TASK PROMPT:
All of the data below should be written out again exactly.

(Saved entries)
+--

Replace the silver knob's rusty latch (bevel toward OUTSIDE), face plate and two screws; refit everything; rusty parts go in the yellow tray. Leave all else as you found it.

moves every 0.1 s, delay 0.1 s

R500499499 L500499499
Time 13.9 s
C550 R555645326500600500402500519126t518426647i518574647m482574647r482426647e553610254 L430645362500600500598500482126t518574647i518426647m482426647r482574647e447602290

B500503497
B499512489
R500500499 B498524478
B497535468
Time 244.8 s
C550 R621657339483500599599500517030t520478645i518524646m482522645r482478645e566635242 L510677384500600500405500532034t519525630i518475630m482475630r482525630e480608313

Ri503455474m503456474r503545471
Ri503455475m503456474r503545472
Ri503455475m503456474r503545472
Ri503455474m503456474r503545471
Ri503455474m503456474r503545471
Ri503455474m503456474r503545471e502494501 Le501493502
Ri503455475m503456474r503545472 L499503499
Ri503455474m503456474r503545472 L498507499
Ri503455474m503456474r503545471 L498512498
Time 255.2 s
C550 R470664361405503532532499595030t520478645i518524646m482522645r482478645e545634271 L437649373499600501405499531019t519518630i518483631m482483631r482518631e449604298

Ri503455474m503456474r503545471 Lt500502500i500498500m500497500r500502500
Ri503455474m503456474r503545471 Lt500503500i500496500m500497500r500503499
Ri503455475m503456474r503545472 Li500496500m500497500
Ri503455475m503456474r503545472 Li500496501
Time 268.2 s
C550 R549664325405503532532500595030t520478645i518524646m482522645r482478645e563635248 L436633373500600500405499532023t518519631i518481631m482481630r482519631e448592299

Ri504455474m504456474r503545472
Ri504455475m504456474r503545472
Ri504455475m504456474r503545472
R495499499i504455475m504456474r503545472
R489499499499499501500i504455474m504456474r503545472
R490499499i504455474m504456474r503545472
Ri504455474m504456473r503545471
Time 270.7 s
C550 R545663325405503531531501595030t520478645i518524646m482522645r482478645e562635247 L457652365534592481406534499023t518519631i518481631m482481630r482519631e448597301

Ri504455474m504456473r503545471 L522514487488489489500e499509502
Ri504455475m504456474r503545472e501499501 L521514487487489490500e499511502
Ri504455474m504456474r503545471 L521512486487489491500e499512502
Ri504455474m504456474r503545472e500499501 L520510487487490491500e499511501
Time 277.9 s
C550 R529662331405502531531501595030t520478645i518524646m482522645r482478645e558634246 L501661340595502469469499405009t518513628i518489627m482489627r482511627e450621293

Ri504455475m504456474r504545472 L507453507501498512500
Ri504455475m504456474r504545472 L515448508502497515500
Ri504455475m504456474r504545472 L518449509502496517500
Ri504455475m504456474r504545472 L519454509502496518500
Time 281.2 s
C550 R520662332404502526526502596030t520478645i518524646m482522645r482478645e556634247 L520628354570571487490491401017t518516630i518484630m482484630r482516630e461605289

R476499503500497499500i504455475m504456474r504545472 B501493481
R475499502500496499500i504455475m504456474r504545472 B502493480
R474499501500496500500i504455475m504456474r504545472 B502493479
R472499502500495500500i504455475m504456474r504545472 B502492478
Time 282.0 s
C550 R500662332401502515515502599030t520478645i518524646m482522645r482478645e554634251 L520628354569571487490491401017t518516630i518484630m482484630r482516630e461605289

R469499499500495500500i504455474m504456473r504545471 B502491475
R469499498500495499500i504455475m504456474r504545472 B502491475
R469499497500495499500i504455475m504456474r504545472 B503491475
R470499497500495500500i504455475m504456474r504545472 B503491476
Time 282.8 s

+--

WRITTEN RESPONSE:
Replace the silver knob's rusty latch (bevel toward OUTSIDE), face plate and two screws; refit everything; rusty parts go in the yellow tray. Leave all else as you found it.

moves every 0.1 s, delay 0.1 s

R500499499 L500499499
Time 13.9 s
C550 R555645326500600500402500519126t518426647i518574647m482574647r482426647e553610254 L430645362500600500598500482126t518574647i518426647m482426647r482574647e447602290

B500503497
B499512489
R500500499 B498524478
B497535468
Time 244.8 s
C550 R621657339483500599599500517030t520478645i518524646m482522645r482478645e566635242 L510677384500600500405500532034t519525630i518475630m482475630r482525630e480608313

Ri503455474m503456474r503545471
Ri503455475m503456474r503545472
Ri503455475m503456474r503545472
Ri503455474m503456474r503545471
Ri503455474m503456474r503545471
Ri503455474m503456474r503545471e502494501 Le501493502
Ri503455475m503456474r503545472 L499503499
Ri503455474m503456474r503545472 L498507499
Ri503455474m503456474r503545471 L498512498
Time 255.2 s
C550 R470664361405503532532499595030t520478645i518524646m482522645r482478645e545634271 L437649373499600501405499531019t519518630i518483631m482483631r482518631e449604298

Ri503455474m503456474r503545471 Lt500502500i500498500m500497500r500502500
Ri503455474m503456474r503545471 Lt500503500i500496500m500497500r500503499
Ri503455475m503456474r503545472 Li500496500m500497500
Ri503455475m503456474r503545472 Li500496501
Time 268.2 s
C550 R549664325405503532532500595030t520478645i518524646m482522645r482478645e563635248 L436633373500600500405499532023t518519631i518481631m482481630r482519631e448592299

Ri504455474m504456474r503545472
Ri504455475m504456474r503545472
Ri504455475m504456474r503545472
R495499499i504455475m504456474r503545472
R489499499499499501500i504455474m504456474r503545472
R490499499i504455474m504456474r503545472
Ri504455474m504456473r503545471
Time 270.7 s
C550 R545663325405503531531501595030t520478645i518524646m482522645r482478645e562635247 L457652365534592481406534499023t518519631i518481631m482481630r482519631e448597301

Ri504455474m504456473r503545471 L522514487488489489500e499509502
Ri504455475m504456474r503545472e501499501 L521514487487489490500e499511502
Ri504455474m504456474r503545471 L521512486487489491500e499512502
Ri504455474m504456474r503545472e500499501 L520510487487490491500e499511501
Time 277.9 s
C550 R529662331405502531531501595030t520478645i518524646m482522645r482478645e558634246 L501661340595502469469499405009t518513628i518489627m482489627r482511627e450621293

Ri504455475m504456474r504545472 L507453507501498512500
Ri504455475m504456474r504545472 L515448508502497515500
Ri504455475m504456474r504545472 L518449509502496517500
Ri504455475m504456474r504545472 L519454509502496518500
Time 281.2 s
C550 R520662332404502526526502596030t520478645i518524646m482522645r482478645e556634247 L520628354570571487490491401017t518516630i518484630m482484630r482516630e461605289

R476499503500497499500i504455475m504456474r504545472 B501493481
R475499502500496499500i504455475m504456474r504545472 B502493480
R474499501500496500500i504455475m504456474r504545472 B502493479
R472499502500495500500i504455475m504456474r504545472 B502492478
Time 282.0 s
C550 R500662332401502515515502599030t520478645i518524646m482522645r482478645e554634251 L520628354569571487490491401017t518516630i518484630m482484630r482516630e461605289

R469499499500495500500i504455474m504456473r504545471 B502491475
R469499498500495499500i504455475m504456474r504545472 B502491475
R469499497500495499500i504455475m504456474r504545472 B503491475
R470499497500495500500i504455475m504456474r504545472 B503491476
Time 282.8 s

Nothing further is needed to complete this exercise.